Several other children added, "Please . . . please."
Kinky smiled. The sight wasn't the only thing she'd got from her family, and that was a story in itself. Her Da, God rest him, had been a famous seanachie, a storyteller, and Kinky Kincaid, when given an audience, liked nothing better than to spin a good yarn.
"So, it's a story you want?"
"Please." She saw the expectation on the rosy-cheeked faces.
"Very well," she said. "Take off your hats and coats and hang them there, now." She indicated the hall coat stand. "Then go on up to the lounge.

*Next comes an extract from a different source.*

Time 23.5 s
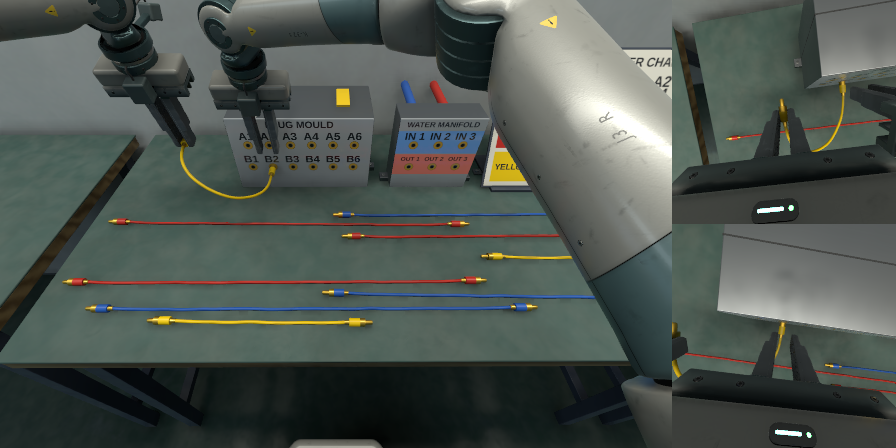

The fire's still lit from this morning, and it's warm. Doctor O'Reilly won't mind, seeing it's Christmas Day. There aren't enough chairs for you all, so some will have to sit on the floor. Mind you're careful with your mugs of juice as you go up the stairs, now. Leave a chair for me, and don't be annoying the animals. Arthur Guinness and Lady Macbeth do be upstairs."
The hall was filled with a babel of excited voices as the children struggled out of their outer clothes.
"Now hush. Hush." Kinky had to raise her voice. "Do as I bid," she said. "I'll be up in a shmall little minute with more mince pies."
She waited for quiet. "And then I'll tell you a story of faeries, and the banshee, and the Saint Stephen's Day Ghost, and if we've time--but remember I've a dinner to cook, so only if we've time--I'll tell you how the Saint Stephen's Day Ghost came back four years later."